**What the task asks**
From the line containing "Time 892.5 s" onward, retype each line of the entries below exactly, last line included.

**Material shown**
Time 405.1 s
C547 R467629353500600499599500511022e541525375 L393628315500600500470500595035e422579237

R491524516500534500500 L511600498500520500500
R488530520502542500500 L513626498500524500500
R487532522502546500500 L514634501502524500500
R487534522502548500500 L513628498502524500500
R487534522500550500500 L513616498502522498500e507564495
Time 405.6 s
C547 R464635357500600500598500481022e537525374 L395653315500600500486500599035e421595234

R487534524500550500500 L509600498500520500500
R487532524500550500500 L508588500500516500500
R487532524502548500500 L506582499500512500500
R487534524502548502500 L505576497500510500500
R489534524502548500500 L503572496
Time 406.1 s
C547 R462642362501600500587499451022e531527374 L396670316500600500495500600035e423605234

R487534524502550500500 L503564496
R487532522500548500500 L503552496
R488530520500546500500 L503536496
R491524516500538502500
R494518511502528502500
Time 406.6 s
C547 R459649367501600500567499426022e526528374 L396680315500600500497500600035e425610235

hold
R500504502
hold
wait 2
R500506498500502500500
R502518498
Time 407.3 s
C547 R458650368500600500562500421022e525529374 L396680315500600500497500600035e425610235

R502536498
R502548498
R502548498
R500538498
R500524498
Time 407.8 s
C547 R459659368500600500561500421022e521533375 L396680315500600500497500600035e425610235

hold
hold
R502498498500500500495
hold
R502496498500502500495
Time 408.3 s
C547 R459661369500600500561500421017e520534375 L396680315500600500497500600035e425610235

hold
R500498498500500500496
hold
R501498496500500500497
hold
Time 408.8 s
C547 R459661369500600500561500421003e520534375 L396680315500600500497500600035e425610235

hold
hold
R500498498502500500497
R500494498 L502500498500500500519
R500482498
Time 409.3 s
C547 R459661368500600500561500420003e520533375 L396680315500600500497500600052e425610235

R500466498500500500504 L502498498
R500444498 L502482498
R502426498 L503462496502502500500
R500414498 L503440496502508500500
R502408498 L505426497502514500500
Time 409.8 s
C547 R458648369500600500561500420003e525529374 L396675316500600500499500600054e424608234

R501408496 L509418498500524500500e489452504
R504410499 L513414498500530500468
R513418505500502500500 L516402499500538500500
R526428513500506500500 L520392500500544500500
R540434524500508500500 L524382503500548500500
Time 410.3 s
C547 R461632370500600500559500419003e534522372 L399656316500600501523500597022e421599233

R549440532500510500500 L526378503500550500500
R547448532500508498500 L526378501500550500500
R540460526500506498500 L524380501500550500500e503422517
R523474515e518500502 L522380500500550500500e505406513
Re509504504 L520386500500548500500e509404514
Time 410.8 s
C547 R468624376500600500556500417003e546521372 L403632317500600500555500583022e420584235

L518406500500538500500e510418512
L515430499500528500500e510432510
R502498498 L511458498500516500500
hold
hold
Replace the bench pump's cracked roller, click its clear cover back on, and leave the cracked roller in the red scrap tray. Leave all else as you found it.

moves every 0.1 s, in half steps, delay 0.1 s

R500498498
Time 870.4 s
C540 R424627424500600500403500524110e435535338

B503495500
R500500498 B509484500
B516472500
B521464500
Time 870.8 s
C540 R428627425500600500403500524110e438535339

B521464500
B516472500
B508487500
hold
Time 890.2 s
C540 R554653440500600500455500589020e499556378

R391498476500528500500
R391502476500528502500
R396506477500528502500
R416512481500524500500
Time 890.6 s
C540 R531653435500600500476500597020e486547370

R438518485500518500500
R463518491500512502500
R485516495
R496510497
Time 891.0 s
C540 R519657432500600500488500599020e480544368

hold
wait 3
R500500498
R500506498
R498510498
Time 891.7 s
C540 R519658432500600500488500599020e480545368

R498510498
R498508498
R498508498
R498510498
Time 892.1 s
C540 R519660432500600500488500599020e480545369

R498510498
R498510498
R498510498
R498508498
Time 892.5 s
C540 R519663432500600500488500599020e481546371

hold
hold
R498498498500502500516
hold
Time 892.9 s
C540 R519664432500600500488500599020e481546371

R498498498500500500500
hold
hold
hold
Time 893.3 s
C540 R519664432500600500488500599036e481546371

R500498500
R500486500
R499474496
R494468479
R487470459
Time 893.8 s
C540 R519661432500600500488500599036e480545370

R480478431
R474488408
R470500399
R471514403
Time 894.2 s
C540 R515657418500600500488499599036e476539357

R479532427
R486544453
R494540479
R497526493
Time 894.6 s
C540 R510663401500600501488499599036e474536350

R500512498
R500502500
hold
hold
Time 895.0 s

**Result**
Time 892.5 s
C540 R519663432500600500488500599020e481546371

hold
hold
R498498498500502500516
hold
Time 892.9 s
C540 R519664432500600500488500599020e481546371

R498498498500500500500
hold
hold
hold
Time 893.3 s
C540 R519664432500600500488500599036e481546371

R500498500
R500486500
R499474496
R494468479
R487470459
Time 893.8 s
C540 R519661432500600500488500599036e480545370

R480478431
R474488408
R470500399
R471514403
Time 894.2 s
C540 R515657418500600500488499599036e476539357

R479532427
R486544453
R494540479
R497526493
Time 894.6 s
C540 R510663401500600501488499599036e474536350

R500512498
R500502500
hold
hold
Time 895.0 s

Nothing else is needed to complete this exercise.